When we arrived in Singapore, we stripped away the layers of Melbourne winter clothes we had worn on the plane. Each layer of clothing seemed to wind us back in time, towards summer and the black hole that was 27 December 2009. Early the next morning, while Rima was still sleeping in, I snuck out of our room and made my way to the pool on the hotel rooftop. I wore the same one-piece bathers that my sister had lent me for my hydrotherapy sessions to strengthen my knee; they’d become saggy with all the chlorine at the local indoor pool. I was nervous relinquishing my towel and walking to the pool—my body still felt like hospital property, all staple marks and scars and wasted muscle. But the water greeted me with its familiar silkiness and I discovered I could still comfort myself with slow, deliberate movement. I closed my eyes and summoned back t
he feeling of swimming with Haloumi swimming in my belly—a buoyant equilibrium between inside and outside. ‘I have a dark-haired daughter.’ My hands pushed through the water. She can’t be erased. ‘I have a dark-haired daughter.’
•
At the conference, it felt odd to be mingling with people in my professional capacity again, rather than as a patient or as a shy colleague. In every conversation, there was a little wall I needed to step over as I decided whether or not to disclose that, just seven months ago, I had held my dead child in my arms. I had worried that when it was time to give my paper, my voice would fail me, that it might betray my brokenness. But in the immediacy of the conference, and my desire to do justice to my research and the paper I had prepared, I felt less broken than I had in months.

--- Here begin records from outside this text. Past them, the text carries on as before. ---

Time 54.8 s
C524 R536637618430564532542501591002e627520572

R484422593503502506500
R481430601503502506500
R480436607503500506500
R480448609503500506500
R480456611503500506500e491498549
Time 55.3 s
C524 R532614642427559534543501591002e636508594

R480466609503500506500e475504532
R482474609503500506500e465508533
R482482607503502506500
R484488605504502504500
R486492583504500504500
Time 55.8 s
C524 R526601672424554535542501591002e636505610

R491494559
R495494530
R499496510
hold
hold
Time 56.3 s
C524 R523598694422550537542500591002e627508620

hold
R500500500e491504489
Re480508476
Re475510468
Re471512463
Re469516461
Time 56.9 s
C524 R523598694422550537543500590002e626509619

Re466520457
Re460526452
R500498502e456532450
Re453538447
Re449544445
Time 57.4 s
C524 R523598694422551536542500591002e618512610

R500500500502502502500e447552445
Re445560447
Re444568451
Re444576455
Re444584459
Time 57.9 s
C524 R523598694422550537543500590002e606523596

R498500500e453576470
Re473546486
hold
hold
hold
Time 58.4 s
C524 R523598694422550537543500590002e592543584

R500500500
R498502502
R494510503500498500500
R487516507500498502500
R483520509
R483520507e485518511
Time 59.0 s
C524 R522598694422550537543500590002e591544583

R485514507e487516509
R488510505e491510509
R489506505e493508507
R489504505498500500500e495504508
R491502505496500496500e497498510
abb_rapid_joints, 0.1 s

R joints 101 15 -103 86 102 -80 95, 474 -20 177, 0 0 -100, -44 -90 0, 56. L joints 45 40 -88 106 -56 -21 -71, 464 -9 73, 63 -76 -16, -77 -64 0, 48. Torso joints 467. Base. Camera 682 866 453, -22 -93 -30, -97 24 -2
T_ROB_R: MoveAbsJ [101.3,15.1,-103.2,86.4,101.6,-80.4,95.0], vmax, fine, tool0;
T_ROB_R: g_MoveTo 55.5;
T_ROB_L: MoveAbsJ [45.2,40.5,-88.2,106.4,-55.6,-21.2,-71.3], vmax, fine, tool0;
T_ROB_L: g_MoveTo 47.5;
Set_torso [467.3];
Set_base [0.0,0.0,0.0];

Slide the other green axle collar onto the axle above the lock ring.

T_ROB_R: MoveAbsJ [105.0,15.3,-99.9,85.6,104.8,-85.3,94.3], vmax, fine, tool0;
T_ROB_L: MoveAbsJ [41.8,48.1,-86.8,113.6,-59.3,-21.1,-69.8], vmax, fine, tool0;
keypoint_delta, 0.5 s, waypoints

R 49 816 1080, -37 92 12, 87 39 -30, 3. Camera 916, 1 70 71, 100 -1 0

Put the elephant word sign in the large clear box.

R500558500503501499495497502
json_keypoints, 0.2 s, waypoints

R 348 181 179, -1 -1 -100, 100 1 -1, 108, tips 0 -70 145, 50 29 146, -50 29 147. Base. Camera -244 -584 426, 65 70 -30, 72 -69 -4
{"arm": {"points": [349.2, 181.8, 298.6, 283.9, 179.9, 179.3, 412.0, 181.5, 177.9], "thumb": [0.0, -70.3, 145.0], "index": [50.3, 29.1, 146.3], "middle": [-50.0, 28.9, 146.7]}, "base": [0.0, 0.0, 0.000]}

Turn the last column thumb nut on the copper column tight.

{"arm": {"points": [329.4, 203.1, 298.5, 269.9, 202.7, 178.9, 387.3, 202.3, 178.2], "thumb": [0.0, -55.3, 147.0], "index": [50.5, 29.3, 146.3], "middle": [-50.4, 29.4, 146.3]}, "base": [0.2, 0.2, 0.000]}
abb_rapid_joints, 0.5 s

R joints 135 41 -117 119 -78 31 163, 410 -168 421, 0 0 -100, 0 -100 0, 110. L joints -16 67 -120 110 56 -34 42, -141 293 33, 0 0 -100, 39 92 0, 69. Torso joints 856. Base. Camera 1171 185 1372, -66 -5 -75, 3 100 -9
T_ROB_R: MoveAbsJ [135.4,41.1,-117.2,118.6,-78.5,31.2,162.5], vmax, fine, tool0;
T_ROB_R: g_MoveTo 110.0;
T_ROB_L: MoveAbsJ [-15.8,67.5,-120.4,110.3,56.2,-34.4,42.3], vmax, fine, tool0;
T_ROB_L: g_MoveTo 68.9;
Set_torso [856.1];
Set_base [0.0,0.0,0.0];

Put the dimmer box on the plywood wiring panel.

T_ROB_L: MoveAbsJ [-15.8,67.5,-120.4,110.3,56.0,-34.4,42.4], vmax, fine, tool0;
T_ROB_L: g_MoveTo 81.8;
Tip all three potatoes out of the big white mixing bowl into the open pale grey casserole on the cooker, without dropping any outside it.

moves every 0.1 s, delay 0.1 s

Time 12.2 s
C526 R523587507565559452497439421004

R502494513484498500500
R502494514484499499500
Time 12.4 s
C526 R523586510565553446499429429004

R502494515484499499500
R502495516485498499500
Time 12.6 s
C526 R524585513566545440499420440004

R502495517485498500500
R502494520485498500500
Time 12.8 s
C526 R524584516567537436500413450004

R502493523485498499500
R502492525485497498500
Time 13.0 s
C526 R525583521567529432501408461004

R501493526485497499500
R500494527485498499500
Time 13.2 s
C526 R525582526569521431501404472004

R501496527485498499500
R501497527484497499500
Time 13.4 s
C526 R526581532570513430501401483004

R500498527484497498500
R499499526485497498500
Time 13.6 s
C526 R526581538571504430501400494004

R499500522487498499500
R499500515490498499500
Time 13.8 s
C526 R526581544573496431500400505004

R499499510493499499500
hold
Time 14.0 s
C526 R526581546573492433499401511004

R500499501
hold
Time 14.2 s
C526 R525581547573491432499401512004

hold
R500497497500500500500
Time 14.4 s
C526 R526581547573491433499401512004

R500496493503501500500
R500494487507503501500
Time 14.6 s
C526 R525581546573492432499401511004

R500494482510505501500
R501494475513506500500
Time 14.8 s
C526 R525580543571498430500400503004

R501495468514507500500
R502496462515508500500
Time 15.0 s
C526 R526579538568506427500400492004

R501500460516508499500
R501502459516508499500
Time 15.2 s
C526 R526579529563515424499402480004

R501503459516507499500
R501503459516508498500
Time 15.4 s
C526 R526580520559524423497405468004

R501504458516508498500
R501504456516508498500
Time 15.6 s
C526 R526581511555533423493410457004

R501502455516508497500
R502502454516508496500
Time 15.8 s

After the conference, we took a bus and then a boat out to a tiny Malaysian island. We were adrift not only in the South China Sea, but when nighttime came, in the middle of the Milky Way. I’ve never seen so many stars.
One of the lovely things friends did for us after Z died was to band together and name a star after her. They gave us a chart, a certificate and the coordinates. After a few unsuccessful attempts at finding her particular star, with zero astronomical knowledge (and without a telescope), we took to appropriating whichever star we liked as ‘her’ star. Usually, for me, it was the first star I would see in the west as I was walking home from the tram after work. But that night on the island, our heads together and our toes in the sand, Rima and I saw a shooting star, and it felt as if she’d sent it for us—a tiny, solitary Haloumi firework.
19
Dr No-Sperm-for-You
After I got out of hospital, after the memorial service, after all the physio appointments, after I had started my transition back to work, after all the news and drama had settled down—I hit a wall. I had been so focused on ‘getting there’; coping, dealing with the basic survival tasks in front of me. I had imagined that this grief was something to be got through—a swamp, if not a mountain to be got over. I didn’t expect a great big wall of ‘my baby died’ staring me in the face every morning.